Clearly real-time analysis has a vital role in the transformation of the pharmaceutical industry. At the development stage it provides the data required to cost-effectively implement a QbD approach, while at the manufacturing level it will underpin the shift towards continuous processing and real-time release.
The PAT initiative promotes the uptake of new analytical technologies but as yet has not had a dramatic impact on full-scale manufacturing. This will come as systems prove their worth at the pilot stage, and the integration of different analyzers within a centralized control system becomes a part of implementing industrial guidelines like ICH Q10 Pharmaceutical Quality Systems. The standardization efforts promoted by FDA, EMEA and groups like ISPE and ICH result in industrial collaborations like OPC ADI working group (see below) that bring different equipment vendors together.

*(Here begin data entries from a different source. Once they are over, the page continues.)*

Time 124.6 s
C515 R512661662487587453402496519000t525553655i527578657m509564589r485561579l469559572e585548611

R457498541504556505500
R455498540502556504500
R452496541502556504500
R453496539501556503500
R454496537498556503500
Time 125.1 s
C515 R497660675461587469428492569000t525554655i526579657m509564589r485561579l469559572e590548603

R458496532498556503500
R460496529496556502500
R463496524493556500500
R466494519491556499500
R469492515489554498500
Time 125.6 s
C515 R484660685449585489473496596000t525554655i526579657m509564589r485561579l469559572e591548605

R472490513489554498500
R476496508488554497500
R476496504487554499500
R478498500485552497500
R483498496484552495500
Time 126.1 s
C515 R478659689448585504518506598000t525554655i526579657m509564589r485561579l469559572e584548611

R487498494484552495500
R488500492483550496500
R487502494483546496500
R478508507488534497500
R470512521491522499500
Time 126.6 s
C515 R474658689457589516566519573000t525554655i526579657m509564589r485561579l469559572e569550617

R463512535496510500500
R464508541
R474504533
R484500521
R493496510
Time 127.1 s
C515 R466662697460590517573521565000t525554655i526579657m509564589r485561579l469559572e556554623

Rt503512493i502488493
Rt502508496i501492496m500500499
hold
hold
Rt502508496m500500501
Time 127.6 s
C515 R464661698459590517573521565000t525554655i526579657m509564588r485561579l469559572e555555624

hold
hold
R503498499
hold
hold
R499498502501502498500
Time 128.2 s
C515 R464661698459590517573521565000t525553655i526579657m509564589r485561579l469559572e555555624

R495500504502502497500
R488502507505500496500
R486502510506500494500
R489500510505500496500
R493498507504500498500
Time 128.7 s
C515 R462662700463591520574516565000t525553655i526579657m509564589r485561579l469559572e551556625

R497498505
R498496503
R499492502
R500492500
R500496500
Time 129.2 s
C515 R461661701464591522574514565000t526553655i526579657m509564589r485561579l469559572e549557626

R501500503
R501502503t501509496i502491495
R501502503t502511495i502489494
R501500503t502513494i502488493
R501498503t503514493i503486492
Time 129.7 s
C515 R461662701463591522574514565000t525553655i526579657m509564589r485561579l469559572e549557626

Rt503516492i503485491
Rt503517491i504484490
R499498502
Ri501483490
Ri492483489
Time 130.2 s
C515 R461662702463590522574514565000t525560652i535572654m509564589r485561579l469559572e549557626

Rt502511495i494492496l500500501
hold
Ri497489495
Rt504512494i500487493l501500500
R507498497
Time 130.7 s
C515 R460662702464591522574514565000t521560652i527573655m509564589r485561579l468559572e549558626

For some variables, continuous analysis in a relevant time frame remains the challenge; for others appropriate systems are already well-established and commercially available. Laser diffraction for particle size analysis, for example, is an extremely suitable technique, for both wet and dry systems. Fast measurement provides effective monitoring for even the most rapidly changing processes. Exploiting the true potential of technologies such as these, through automated control, will enable the pharmaceutical industry to experiment and manufacture in a timely and cost-effective way.
The commitment to transforming manufacturing practice within the pharmaceutical industry presents an enormous opportunity. Building on the experience of other industries, it should be possible to implement the very best processing methods using the latest technologies. The change also provides a major incentive to invest in developing new solutions where these are required.
Optimum process control demands real-time analysis and effective data transfer. Isolated analyzers provide continuous monitoring of an individual variable but linking analyzers in an automated centralized control system adds considerable power. A challenge here is the current absence of any standard for interface software. Control software designed for use with a range of analyzers is commercially available, but it relies on using the proprietary driver of the individual device. Implementation costs are high because each solution is tailor made.
Now, the OPC Analyzer Device Integration working group aims to address this issue. The group was established by ABB and currently has 21 members, including representatives from leading pharmaceutical producers, instrument vendors and automation companies. Their aim is to develop a model that will allow equipment vendors to produce a standard software interface that will expose the capabilities of both process and laboratory instruments.
The model will utilize OPC Unified Architecture (UA) since it is an effective, universally accepted, platform-neutral option. Establishing the standard will reduce the implementation costs associated with PAT, and will help users to more easily exploit the full potential of real-time analysis. The working group hopes to develop a solution through a multidisciplinary approach, using the perspectives and skills of everyone affected by the issue.